DragonFly kernel List (threaded) for 2003-07
Re: MESI Caching work start (was Re: caching and userapi)
On Fri, Jul 18, 2003 at 07:43:58PM -0700, Matthew Dillon wrote:
> :Matt, this is exactly the method propesed by Larry McVoy to avoid
> :having 1000+ mutexes in a kernel: have a simple, non-mutexed kernel
> :take care of each cpu and then manage to get a global page cache memory
> :across them, with mmap fully working.
> :Have a look at http://lwn.net/2001/1206/a/ccCluster.php3
> :By the way, when dragonfly manages to work with it's internal
> :ports system, can we rename you to 'Matt "Amiga Rules" Dillon'? ;)
> :Greets, Antonio.
> Interesting. That article is dated 4 Dec 2001. I wonder if Larry
> has updated his thinking since then. I also looked at the slides
> and flipped through the two papers mentioned. He doesn't specifically
> mention MESI but it is obvious that he is angling for the same effect.
> The funny thing is that what Larry, and what I am proposing, is not hard
> to do. The MESI (Modified Exclusive Shared Invalid) model has been around
> for ages and is the most common model used in SMP systems for L1/L2
> interactions. It's a very well known technology that even deals with the
> 'cache' nature of the information (since an L1/L2 cache only represents
> a small portion of available system memory, things are constantly being
> thrown away).
> The only major difference between a hardware implementation and a software
> implementation is the fact that it is far more expensive to 'broadcast'
> certain cache state transitions to the other cpus in software. If this
> is the only problem then I am certain the performance issue is solvable.
> I would call this sort of feature *CRITICAL* to DragonFly's future.
> Or 'Matt "Son of Amiga" Dillon', complete with a bouncing baby ball
> logo :-0
> Matthew Dillon
Matt, looking by my books, I've found out references to MESI protocol
on the PowerPC 604 manual (page 3-11), which it uses for it's caches.

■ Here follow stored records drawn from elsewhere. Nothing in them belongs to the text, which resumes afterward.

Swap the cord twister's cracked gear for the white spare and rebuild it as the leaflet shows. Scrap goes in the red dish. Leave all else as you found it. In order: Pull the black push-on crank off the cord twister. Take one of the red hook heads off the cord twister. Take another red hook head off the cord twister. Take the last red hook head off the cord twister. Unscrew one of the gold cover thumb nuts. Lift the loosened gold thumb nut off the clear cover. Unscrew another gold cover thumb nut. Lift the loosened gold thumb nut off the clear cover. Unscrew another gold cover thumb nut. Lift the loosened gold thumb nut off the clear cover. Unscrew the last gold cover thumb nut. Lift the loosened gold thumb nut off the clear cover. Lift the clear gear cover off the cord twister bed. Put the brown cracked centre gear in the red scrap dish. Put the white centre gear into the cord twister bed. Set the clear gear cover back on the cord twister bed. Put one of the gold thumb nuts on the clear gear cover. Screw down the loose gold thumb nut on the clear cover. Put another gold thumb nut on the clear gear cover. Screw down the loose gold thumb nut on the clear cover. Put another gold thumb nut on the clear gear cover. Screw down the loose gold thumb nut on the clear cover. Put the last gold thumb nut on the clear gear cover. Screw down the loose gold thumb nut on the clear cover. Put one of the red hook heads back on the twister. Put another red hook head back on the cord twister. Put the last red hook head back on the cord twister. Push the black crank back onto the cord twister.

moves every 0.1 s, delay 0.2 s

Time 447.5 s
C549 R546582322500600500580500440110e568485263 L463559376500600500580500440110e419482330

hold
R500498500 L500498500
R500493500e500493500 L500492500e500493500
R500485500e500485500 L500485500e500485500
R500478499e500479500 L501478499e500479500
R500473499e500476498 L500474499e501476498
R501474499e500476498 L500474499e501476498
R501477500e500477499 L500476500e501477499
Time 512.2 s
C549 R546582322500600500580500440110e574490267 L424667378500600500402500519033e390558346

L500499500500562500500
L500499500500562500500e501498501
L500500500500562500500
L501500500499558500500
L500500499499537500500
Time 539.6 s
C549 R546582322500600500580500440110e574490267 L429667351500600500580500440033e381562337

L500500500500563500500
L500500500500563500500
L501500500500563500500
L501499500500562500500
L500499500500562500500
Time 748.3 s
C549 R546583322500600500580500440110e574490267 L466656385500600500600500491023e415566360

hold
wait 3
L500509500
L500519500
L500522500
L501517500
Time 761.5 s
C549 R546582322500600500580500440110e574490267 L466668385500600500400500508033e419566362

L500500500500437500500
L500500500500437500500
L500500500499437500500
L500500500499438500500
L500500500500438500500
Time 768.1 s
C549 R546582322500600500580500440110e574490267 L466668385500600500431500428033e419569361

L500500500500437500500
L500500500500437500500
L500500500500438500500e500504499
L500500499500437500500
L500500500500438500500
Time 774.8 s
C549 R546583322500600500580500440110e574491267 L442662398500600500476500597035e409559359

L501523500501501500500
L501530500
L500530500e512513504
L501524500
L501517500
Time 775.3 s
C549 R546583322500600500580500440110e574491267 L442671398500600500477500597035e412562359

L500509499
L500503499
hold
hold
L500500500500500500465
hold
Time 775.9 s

Possible combinations seem to be:
m p1 p2 valid references
0. e i i memory
1. s s i memory and p1
2. s s s memory, p1 and p2
3. i e i p1
4. i m i p1
I assume that, for the software caches, there may be no passive devices
like system memory is, but only active ones. Therefore:
p1 p2 valid references
1. s i p1
2. s s both p1 and p2
3. e i p1
4. m i p1
Coding a simple state machine and veryfing it by
brute force should not take too much time ;)
I've also googled a bit and found this one talking about MESI:
Regarding broadcast communication between CPUs, we can model it
as an broadcasting ethernet: you store data on shared media
(a global page for all CPUs, for example), tag some recipients
on this data (like an 48bit ethernet address would be)
and then send a global interrupt to all nodes,
which would copy it to internal buffers and resume
processing as fast as possible.
Recipient tagging would allow partitioning the machine,
such as for example allowing route cache entries only
on CPU 1 and 2 but not on others.
Time to read and code a bit more :)
1. Dado un programa, siempre tiene al menos un fallo.
2. Dadas varias lineas de codigo, siempre se pueden acortar a menos lineas.
3. Por induccion, todos los programas se pueden
reducir a una linea que no funciona.